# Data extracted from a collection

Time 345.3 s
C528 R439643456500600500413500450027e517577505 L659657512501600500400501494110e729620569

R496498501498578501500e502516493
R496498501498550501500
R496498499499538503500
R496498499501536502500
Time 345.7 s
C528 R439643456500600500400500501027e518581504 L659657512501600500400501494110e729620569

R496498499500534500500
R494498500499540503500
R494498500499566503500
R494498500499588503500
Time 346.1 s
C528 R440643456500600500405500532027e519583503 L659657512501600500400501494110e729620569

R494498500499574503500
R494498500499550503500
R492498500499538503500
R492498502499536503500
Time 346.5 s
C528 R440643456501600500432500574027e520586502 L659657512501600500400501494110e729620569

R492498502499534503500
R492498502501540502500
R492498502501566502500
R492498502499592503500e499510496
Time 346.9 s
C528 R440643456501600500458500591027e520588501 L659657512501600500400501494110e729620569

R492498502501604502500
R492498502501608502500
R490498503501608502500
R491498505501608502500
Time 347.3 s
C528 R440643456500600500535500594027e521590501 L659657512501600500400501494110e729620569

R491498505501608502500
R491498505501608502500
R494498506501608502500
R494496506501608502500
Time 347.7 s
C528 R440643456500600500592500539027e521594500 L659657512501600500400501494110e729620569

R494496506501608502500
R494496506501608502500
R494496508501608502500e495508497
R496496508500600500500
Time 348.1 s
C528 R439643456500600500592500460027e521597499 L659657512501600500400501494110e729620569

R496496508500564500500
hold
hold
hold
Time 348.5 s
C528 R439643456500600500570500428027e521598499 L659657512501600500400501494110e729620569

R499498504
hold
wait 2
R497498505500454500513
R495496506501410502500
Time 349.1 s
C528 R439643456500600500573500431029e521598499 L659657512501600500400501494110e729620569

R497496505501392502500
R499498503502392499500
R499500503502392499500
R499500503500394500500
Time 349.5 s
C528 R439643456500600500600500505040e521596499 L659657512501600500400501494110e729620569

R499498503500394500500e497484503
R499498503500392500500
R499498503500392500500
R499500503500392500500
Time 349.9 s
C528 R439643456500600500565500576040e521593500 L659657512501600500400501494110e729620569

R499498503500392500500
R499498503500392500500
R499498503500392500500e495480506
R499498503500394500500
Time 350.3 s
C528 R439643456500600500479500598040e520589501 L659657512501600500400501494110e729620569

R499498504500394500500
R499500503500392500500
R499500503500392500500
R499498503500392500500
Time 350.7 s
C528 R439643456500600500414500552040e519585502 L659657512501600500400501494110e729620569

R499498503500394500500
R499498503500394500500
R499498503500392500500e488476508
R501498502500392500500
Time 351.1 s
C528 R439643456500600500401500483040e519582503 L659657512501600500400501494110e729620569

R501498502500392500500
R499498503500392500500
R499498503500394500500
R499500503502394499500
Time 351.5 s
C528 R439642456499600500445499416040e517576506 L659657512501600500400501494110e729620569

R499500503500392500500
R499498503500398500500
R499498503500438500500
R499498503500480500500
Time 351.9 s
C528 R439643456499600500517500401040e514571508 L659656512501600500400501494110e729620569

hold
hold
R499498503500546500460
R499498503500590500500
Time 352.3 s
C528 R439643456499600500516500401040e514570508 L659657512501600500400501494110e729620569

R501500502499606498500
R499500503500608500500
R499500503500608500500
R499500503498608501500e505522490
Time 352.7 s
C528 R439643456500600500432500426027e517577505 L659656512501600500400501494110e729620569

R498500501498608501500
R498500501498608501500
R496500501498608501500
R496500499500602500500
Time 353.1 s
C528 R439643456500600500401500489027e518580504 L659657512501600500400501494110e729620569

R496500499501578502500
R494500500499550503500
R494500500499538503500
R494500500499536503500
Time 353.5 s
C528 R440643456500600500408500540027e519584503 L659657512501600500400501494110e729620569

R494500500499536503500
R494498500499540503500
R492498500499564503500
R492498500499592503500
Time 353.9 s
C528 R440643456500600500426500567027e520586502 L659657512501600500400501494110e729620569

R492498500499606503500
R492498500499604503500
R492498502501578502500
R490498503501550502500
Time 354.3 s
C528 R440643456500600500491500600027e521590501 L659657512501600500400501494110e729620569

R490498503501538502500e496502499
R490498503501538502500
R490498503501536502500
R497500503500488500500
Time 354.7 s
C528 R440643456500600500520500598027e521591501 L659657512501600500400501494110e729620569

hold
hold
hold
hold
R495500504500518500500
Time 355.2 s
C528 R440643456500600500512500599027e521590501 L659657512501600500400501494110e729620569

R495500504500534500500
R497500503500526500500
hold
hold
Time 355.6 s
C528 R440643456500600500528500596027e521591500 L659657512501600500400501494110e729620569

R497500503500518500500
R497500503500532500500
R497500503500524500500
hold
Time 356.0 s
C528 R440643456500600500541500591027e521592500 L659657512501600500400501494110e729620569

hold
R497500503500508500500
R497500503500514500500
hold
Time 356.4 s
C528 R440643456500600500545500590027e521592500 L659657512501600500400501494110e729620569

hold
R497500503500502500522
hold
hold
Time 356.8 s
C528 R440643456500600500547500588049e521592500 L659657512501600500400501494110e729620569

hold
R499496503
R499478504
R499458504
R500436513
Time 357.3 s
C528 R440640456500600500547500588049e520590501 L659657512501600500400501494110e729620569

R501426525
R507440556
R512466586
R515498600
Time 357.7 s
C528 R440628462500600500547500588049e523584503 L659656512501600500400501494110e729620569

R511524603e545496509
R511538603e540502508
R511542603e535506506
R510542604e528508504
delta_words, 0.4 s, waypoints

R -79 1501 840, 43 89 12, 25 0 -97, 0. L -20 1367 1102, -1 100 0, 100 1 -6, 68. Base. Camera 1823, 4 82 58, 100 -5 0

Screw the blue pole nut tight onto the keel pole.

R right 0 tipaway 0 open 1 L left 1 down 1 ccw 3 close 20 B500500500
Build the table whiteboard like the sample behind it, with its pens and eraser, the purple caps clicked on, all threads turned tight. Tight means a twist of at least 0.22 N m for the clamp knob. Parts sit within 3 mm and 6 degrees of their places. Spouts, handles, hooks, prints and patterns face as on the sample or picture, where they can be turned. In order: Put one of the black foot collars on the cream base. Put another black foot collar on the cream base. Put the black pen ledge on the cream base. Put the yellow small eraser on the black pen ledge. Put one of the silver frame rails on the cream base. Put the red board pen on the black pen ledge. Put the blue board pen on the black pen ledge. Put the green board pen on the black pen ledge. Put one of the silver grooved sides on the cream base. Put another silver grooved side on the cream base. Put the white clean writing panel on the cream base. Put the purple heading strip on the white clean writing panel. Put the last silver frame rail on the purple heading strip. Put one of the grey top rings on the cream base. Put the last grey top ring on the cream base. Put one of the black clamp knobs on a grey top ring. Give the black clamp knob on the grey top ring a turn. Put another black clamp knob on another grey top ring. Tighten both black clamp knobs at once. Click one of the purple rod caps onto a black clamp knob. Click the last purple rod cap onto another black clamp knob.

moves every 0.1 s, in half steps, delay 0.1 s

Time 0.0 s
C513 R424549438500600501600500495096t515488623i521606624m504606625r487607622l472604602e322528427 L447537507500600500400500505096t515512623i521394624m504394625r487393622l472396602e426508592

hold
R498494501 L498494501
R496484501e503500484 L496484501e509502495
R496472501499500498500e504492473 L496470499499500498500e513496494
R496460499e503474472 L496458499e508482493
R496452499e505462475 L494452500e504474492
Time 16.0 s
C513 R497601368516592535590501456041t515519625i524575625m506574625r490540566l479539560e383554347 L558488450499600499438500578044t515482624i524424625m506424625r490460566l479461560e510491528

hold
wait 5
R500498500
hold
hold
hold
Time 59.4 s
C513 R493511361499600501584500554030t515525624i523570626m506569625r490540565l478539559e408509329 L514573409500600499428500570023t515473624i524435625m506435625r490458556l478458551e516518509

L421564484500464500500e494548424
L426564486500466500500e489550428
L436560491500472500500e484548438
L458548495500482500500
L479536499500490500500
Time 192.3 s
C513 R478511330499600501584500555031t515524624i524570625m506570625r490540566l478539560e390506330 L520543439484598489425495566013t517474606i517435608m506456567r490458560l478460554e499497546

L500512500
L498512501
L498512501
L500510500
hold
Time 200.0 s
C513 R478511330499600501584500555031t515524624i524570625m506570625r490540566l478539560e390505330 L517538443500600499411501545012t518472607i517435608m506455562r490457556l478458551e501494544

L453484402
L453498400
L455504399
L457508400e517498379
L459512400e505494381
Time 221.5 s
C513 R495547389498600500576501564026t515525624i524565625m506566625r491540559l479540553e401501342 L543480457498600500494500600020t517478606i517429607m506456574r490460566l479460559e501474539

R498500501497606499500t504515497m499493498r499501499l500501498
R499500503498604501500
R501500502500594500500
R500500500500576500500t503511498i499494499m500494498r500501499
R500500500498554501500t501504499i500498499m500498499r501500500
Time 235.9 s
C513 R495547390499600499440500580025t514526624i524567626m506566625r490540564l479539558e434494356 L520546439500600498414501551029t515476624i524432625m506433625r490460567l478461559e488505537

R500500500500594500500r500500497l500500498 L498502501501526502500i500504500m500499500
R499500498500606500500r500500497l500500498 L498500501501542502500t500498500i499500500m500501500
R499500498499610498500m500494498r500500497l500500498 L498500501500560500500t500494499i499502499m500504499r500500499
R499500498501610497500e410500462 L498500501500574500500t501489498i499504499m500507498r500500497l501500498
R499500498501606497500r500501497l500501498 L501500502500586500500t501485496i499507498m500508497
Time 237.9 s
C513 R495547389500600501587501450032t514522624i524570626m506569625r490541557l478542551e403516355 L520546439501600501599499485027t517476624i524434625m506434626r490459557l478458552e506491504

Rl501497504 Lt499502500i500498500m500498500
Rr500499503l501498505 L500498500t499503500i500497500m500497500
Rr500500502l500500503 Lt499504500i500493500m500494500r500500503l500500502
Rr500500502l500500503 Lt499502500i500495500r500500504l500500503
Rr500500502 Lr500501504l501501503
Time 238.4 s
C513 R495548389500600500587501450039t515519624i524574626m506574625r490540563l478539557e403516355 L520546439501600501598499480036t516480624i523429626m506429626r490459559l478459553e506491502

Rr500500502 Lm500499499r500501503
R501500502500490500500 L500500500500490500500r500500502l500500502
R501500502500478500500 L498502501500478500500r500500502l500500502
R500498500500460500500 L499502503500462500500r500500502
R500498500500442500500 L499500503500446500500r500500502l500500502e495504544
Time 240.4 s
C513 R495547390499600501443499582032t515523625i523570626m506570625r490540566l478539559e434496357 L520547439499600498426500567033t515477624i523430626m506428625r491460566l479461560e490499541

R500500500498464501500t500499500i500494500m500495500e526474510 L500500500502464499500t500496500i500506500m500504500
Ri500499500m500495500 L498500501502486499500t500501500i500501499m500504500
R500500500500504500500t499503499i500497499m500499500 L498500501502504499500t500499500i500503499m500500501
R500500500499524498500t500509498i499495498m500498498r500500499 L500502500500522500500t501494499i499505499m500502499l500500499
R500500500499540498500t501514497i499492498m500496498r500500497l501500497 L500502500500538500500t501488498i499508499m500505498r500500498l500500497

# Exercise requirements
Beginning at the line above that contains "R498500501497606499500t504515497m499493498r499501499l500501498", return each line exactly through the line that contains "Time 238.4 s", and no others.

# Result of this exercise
R498500501497606499500t504515497m499493498r499501499l500501498
R499500503498604501500
R501500502500594500500
R500500500500576500500t503511498i499494499m500494498r500501499
R500500500498554501500t501504499i500498499m500498499r501500500
Time 235.9 s
C513 R495547390499600499440500580025t514526624i524567626m506566625r490540564l479539558e434494356 L520546439500600498414501551029t515476624i524432625m506433625r490460567l478461559e488505537

R500500500500594500500r500500497l500500498 L498502501501526502500i500504500m500499500
R499500498500606500500r500500497l500500498 L498500501501542502500t500498500i499500500m500501500
R499500498499610498500m500494498r500500497l500500498 L498500501500560500500t500494499i499502499m500504499r500500499
R499500498501610497500e410500462 L498500501500574500500t501489498i499504499m500507498r500500497l501500498
R499500498501606497500r500501497l500501498 L501500502500586500500t501485496i499507498m500508497
Time 237.9 s
C513 R495547389500600501587501450032t514522624i524570626m506569625r490541557l478542551e403516355 L520546439501600501599499485027t517476624i524434625m506434626r490459557l478458552e506491504

Rl501497504 Lt499502500i500498500m500498500
Rr500499503l501498505 L500498500t499503500i500497500m500497500
Rr500500502l500500503 Lt499504500i500493500m500494500r500500503l500500502
Rr500500502l500500503 Lt499502500i500495500r500500504l500500503
Rr500500502 Lr500501504l501501503
Time 238.4 s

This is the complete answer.